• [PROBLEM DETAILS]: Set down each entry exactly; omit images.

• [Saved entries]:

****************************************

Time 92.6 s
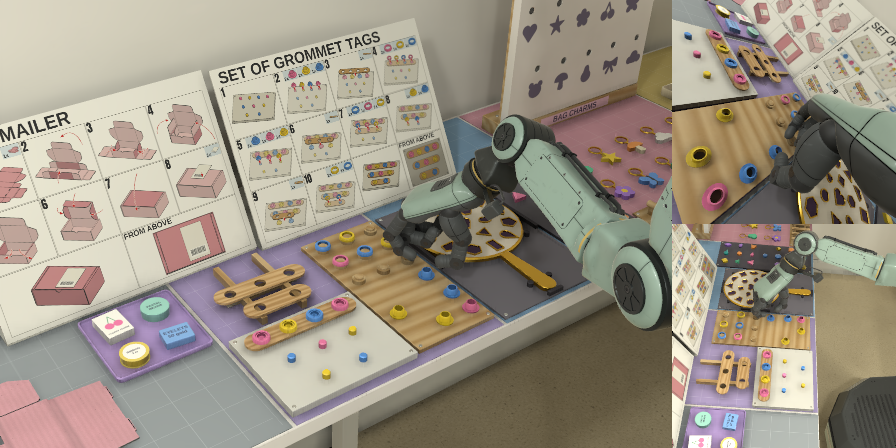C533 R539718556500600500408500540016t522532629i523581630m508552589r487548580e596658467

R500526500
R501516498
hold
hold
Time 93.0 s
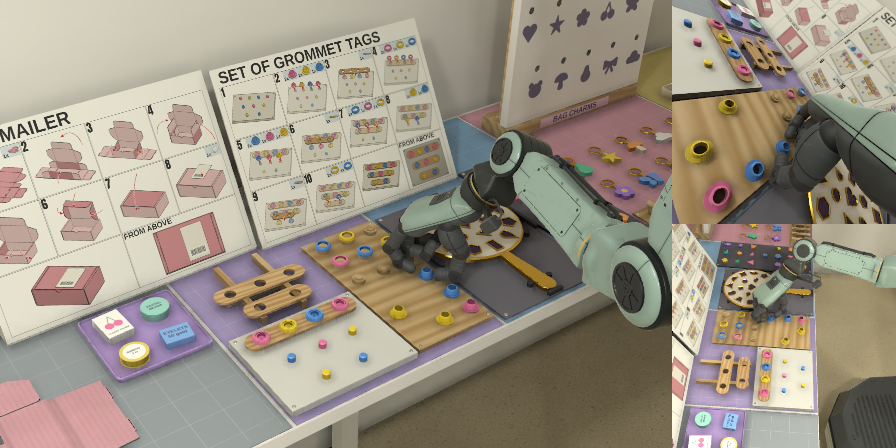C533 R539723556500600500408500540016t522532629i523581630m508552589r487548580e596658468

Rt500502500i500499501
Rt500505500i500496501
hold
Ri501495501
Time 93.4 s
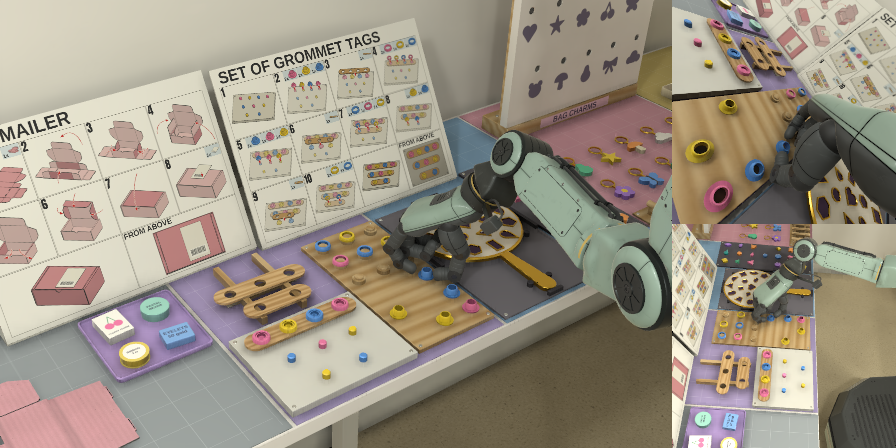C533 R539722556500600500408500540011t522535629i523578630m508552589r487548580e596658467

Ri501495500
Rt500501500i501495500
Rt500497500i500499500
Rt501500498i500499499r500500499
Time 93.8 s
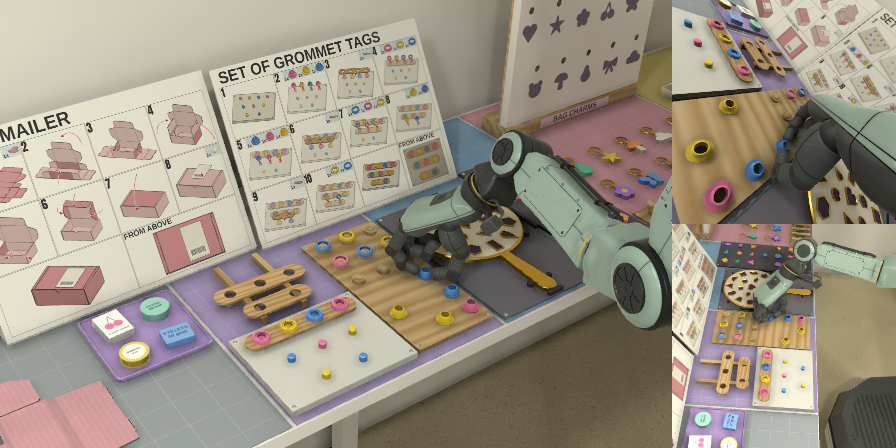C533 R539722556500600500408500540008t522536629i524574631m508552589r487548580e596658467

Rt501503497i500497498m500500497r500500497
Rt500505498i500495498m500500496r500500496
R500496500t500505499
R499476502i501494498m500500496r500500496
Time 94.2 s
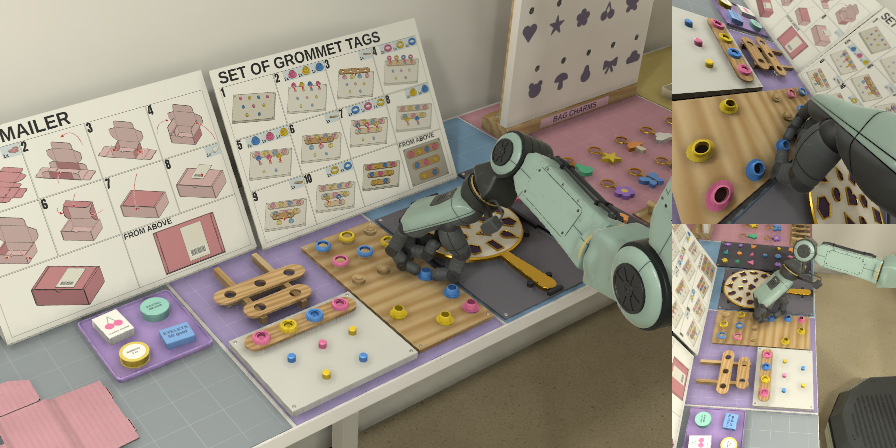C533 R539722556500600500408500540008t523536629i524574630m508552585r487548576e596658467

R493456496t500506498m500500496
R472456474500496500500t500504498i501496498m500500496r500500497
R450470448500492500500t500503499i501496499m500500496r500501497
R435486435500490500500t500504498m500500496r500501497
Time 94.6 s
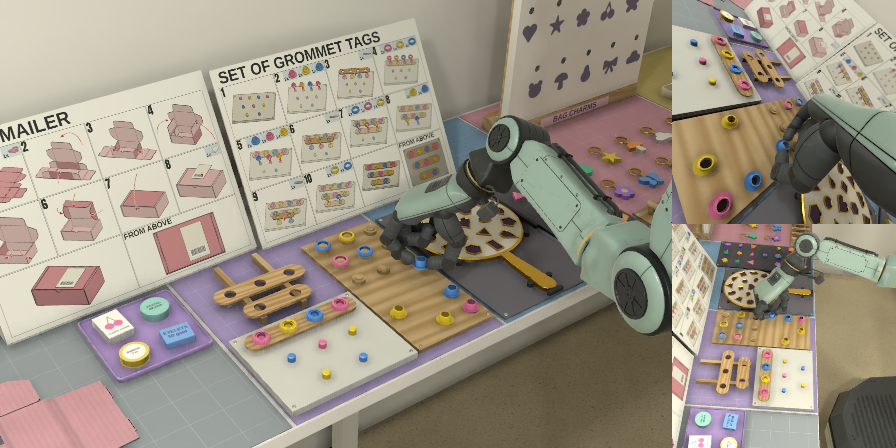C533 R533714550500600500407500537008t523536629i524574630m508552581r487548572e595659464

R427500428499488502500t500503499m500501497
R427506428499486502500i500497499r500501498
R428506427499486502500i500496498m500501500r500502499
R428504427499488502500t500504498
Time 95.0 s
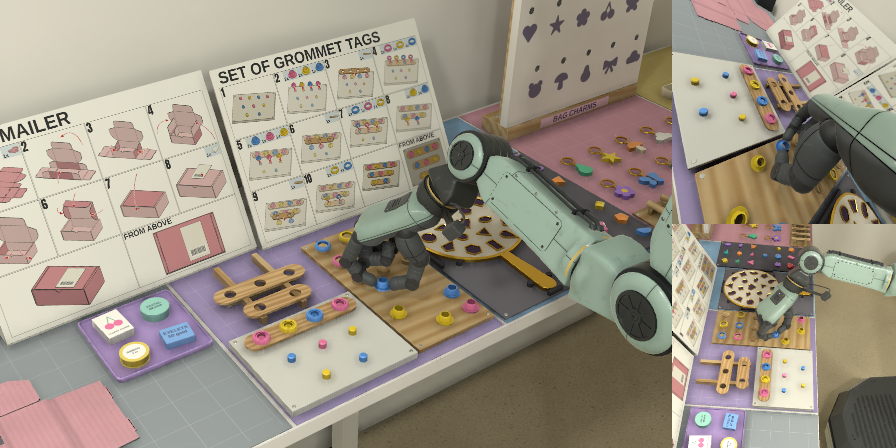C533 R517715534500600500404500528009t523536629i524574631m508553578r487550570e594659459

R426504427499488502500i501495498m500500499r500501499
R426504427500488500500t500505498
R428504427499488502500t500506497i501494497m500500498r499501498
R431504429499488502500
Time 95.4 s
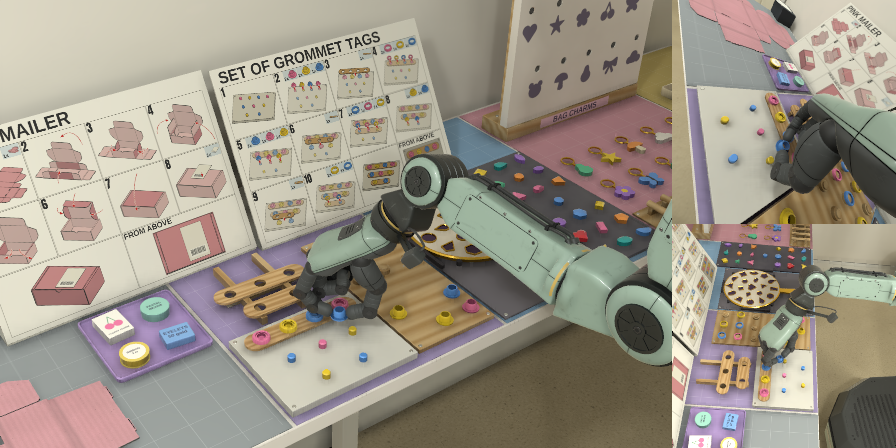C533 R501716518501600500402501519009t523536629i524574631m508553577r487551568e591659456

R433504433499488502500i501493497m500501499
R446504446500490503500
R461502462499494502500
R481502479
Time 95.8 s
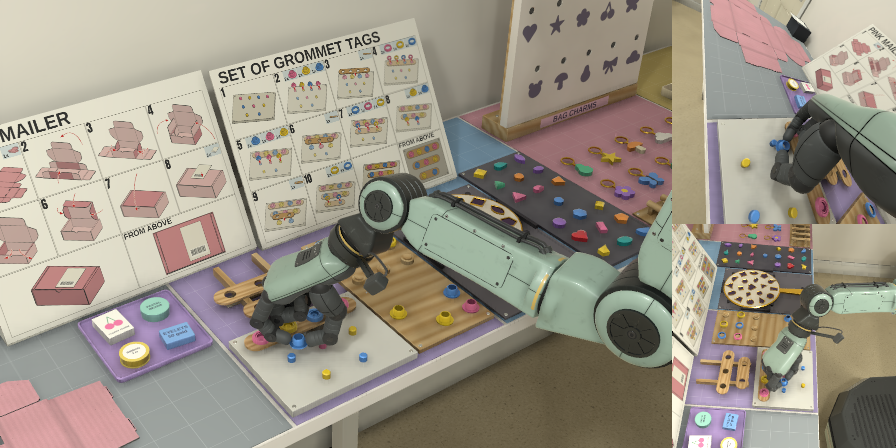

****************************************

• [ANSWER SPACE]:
Time 92.6 s
C533 R539718556500600500408500540016t522532629i523581630m508552589r487548580e596658467

R500526500
R501516498
hold
hold
Time 93.0 s
C533 R539723556500600500408500540016t522532629i523581630m508552589r487548580e596658468

Rt500502500i500499501
Rt500505500i500496501
hold
Ri501495501
Time 93.4 s
C533 R539722556500600500408500540011t522535629i523578630m508552589r487548580e596658467

Ri501495500
Rt500501500i501495500
Rt500497500i500499500
Rt501500498i500499499r500500499
Time 93.8 s
C533 R539722556500600500408500540008t522536629i524574631m508552589r487548580e596658467

Rt501503497i500497498m500500497r500500497
Rt500505498i500495498m500500496r500500496
R500496500t500505499
R499476502i501494498m500500496r500500496
Time 94.2 s
C533 R539722556500600500408500540008t523536629i524574630m508552585r487548576e596658467

R493456496t500506498m500500496
R472456474500496500500t500504498i501496498m500500496r500500497
R450470448500492500500t500503499i501496499m500500496r500501497
R435486435500490500500t500504498m500500496r500501497
Time 94.6 s
C533 R533714550500600500407500537008t523536629i524574630m508552581r487548572e595659464

R427500428499488502500t500503499m500501497
R427506428499486502500i500497499r500501498
R428506427499486502500i500496498m500501500r500502499
R428504427499488502500t500504498
Time 95.0 s
C533 R517715534500600500404500528009t523536629i524574631m508553578r487550570e594659459

R426504427499488502500i501495498m500500499r500501499
R426504427500488500500t500505498
R428504427499488502500t500506497i501494497m500500498r499501498
R431504429499488502500
Time 95.4 s
C533 R501716518501600500402501519009t523536629i524574631m508553577r487551568e591659456

R433504433499488502500i501493497m500501499
R446504446500490503500
R461502462499494502500
R481502479
Time 95.8 s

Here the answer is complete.